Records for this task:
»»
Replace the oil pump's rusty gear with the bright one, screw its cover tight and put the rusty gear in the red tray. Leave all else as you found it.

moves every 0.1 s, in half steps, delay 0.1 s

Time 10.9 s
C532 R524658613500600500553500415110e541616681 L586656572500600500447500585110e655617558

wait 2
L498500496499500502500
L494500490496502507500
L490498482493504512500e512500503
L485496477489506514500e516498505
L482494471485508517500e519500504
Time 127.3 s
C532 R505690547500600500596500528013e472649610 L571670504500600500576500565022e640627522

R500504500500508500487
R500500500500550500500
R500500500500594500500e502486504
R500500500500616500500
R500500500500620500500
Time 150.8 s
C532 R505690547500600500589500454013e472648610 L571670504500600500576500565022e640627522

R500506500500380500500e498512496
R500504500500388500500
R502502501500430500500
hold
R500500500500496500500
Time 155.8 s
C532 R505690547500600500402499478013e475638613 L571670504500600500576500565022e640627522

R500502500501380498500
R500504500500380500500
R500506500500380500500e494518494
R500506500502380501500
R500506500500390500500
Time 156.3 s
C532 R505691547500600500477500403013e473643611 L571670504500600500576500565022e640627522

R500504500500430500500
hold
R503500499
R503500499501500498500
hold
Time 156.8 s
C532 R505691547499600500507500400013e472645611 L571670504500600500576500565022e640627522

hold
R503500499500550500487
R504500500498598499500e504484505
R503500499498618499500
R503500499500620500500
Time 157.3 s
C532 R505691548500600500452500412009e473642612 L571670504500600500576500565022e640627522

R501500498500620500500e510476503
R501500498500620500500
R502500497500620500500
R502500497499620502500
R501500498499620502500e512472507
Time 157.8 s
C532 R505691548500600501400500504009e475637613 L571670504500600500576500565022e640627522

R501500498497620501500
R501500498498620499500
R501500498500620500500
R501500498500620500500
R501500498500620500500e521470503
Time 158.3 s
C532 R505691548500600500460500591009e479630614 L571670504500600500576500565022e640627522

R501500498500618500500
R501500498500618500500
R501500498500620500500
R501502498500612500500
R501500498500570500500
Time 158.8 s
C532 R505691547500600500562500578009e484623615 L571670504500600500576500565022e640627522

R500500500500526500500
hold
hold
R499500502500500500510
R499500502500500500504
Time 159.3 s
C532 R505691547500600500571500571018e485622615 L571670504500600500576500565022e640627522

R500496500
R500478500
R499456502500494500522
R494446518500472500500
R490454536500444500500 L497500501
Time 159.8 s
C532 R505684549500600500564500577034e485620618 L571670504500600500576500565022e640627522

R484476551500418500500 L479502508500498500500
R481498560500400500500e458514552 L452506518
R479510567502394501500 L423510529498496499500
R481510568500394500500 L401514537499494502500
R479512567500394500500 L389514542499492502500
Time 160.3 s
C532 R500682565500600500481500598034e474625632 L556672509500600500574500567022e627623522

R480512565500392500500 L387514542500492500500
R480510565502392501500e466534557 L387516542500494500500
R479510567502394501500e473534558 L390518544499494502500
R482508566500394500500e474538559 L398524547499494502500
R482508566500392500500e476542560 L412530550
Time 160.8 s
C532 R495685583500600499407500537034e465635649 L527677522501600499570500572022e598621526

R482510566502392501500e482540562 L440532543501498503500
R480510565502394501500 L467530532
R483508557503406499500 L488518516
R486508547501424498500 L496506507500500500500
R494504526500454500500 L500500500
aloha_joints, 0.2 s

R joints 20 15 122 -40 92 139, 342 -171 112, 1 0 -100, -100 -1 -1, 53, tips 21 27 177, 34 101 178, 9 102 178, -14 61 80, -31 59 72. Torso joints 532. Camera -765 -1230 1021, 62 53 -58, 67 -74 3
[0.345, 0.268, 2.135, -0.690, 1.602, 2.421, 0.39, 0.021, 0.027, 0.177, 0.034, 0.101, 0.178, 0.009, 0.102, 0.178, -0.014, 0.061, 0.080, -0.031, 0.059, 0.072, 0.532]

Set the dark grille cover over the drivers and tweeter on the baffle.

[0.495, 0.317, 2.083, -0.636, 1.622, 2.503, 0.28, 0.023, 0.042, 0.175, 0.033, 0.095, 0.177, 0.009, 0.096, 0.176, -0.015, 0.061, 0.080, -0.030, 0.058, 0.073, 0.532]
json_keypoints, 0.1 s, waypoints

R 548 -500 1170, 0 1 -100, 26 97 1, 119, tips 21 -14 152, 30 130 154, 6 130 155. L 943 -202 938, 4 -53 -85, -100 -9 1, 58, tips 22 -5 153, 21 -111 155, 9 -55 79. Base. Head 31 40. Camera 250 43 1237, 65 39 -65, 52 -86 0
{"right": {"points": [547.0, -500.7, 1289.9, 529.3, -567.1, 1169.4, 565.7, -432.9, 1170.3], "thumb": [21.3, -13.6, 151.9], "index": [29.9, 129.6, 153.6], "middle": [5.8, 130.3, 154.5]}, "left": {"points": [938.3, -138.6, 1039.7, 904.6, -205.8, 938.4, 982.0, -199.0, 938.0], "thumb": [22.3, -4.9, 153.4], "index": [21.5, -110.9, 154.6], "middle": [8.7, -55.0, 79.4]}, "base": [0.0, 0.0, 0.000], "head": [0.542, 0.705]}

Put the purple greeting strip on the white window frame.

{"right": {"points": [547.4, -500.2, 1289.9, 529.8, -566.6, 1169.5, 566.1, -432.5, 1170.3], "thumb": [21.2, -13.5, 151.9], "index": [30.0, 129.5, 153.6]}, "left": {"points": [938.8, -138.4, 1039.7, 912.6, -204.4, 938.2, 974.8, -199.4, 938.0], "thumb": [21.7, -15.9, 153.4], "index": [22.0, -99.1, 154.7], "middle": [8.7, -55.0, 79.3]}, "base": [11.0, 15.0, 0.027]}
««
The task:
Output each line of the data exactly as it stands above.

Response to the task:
Replace the oil pump's rusty gear with the bright one, screw its cover tight and put the rusty gear in the red tray. Leave all else as you found it.

moves every 0.1 s, in half steps, delay 0.1 s

Time 10.9 s
C532 R524658613500600500553500415110e541616681 L586656572500600500447500585110e655617558

wait 2
L498500496499500502500
L494500490496502507500
L490498482493504512500e512500503
L485496477489506514500e516498505
L482494471485508517500e519500504
Time 127.3 s
C532 R505690547500600500596500528013e472649610 L571670504500600500576500565022e640627522

R500504500500508500487
R500500500500550500500
R500500500500594500500e502486504
R500500500500616500500
R500500500500620500500
Time 150.8 s
C532 R505690547500600500589500454013e472648610 L571670504500600500576500565022e640627522

R500506500500380500500e498512496
R500504500500388500500
R502502501500430500500
hold
R500500500500496500500
Time 155.8 s
C532 R505690547500600500402499478013e475638613 L571670504500600500576500565022e640627522

R500502500501380498500
R500504500500380500500
R500506500500380500500e494518494
R500506500502380501500
R500506500500390500500
Time 156.3 s
C532 R505691547500600500477500403013e473643611 L571670504500600500576500565022e640627522

R500504500500430500500
hold
R503500499
R503500499501500498500
hold
Time 156.8 s
C532 R505691547499600500507500400013e472645611 L571670504500600500576500565022e640627522

hold
R503500499500550500487
R504500500498598499500e504484505
R503500499498618499500
R503500499500620500500
Time 157.3 s
C532 R505691548500600500452500412009e473642612 L571670504500600500576500565022e640627522

R501500498500620500500e510476503
R501500498500620500500
R502500497500620500500
R502500497499620502500
R501500498499620502500e512472507
Time 157.8 s
C532 R505691548500600501400500504009e475637613 L571670504500600500576500565022e640627522

R501500498497620501500
R501500498498620499500
R501500498500620500500
R501500498500620500500
R501500498500620500500e521470503
Time 158.3 s
C532 R505691548500600500460500591009e479630614 L571670504500600500576500565022e640627522

R501500498500618500500
R501500498500618500500
R501500498500620500500
R501502498500612500500
R501500498500570500500
Time 158.8 s
C532 R505691547500600500562500578009e484623615 L571670504500600500576500565022e640627522

R500500500500526500500
hold
hold
R499500502500500500510
R499500502500500500504
Time 159.3 s
C532 R505691547500600500571500571018e485622615 L571670504500600500576500565022e640627522

R500496500
R500478500
R499456502500494500522
R494446518500472500500
R490454536500444500500 L497500501
Time 159.8 s
C532 R505684549500600500564500577034e485620618 L571670504500600500576500565022e640627522

R484476551500418500500 L479502508500498500500
R481498560500400500500e458514552 L452506518
R479510567502394501500 L423510529498496499500
R481510568500394500500 L401514537499494502500
R479512567500394500500 L389514542499492502500
Time 160.3 s
C532 R500682565500600500481500598034e474625632 L556672509500600500574500567022e627623522

R480512565500392500500 L387514542500492500500
R480510565502392501500e466534557 L387516542500494500500
R479510567502394501500e473534558 L390518544499494502500
R482508566500394500500e474538559 L398524547499494502500
R482508566500392500500e476542560 L412530550
Time 160.8 s
C532 R495685583500600499407500537034e465635649 L527677522501600499570500572022e598621526

R482510566502392501500e482540562 L440532543501498503500
R480510565502394501500 L467530532
R483508557503406499500 L488518516
R486508547501424498500 L496506507500500500500
R494504526500454500500 L500500500
aloha_joints, 0.2 s

R joints 20 15 122 -40 92 139, 342 -171 112, 1 0 -100, -100 -1 -1, 53, tips 21 27 177, 34 101 178, 9 102 178, -14 61 80, -31 59 72. Torso joints 532. Camera -765 -1230 1021, 62 53 -58, 67 -74 3
[0.345, 0.268, 2.135, -0.690, 1.602, 2.421, 0.39, 0.021, 0.027, 0.177, 0.034, 0.101, 0.178, 0.009, 0.102, 0.178, -0.014, 0.061, 0.080, -0.031, 0.059, 0.072, 0.532]

Set the dark grille cover over the drivers and tweeter on the baffle.

[0.495, 0.317, 2.083, -0.636, 1.622, 2.503, 0.28, 0.023, 0.042, 0.175, 0.033, 0.095, 0.177, 0.009, 0.096, 0.176, -0.015, 0.061, 0.080, -0.030, 0.058, 0.073, 0.532]
json_keypoints, 0.1 s, waypoints

R 548 -500 1170, 0 1 -100, 26 97 1, 119, tips 21 -14 152, 30 130 154, 6 130 155. L 943 -202 938, 4 -53 -85, -100 -9 1, 58, tips 22 -5 153, 21 -111 155, 9 -55 79. Base. Head 31 40. Camera 250 43 1237, 65 39 -65, 52 -86 0
{"right": {"points": [547.0, -500.7, 1289.9, 529.3, -567.1, 1169.4, 565.7, -432.9, 1170.3], "thumb": [21.3, -13.6, 151.9], "index": [29.9, 129.6, 153.6], "middle": [5.8, 130.3, 154.5]}, "left": {"points": [938.3, -138.6, 1039.7, 904.6, -205.8, 938.4, 982.0, -199.0, 938.0], "thumb": [22.3, -4.9, 153.4], "index": [21.5, -110.9, 154.6], "middle": [8.7, -55.0, 79.4]}, "base": [0.0, 0.0, 0.000], "head": [0.542, 0.705]}

Put the purple greeting strip on the white window frame.

{"right": {"points": [547.4, -500.2, 1289.9, 529.8, -566.6, 1169.5, 566.1, -432.5, 1170.3], "thumb": [21.2, -13.5, 151.9], "index": [30.0, 129.5, 153.6]}, "left": {"points": [938.8, -138.4, 1039.7, 912.6, -204.4, 938.2, 974.8, -199.4, 938.0], "thumb": [21.7, -15.9, 153.4], "index": [22.0, -99.1, 154.7], "middle": [8.7, -55.0, 79.3]}, "base": [11.0, 15.0, 0.027]}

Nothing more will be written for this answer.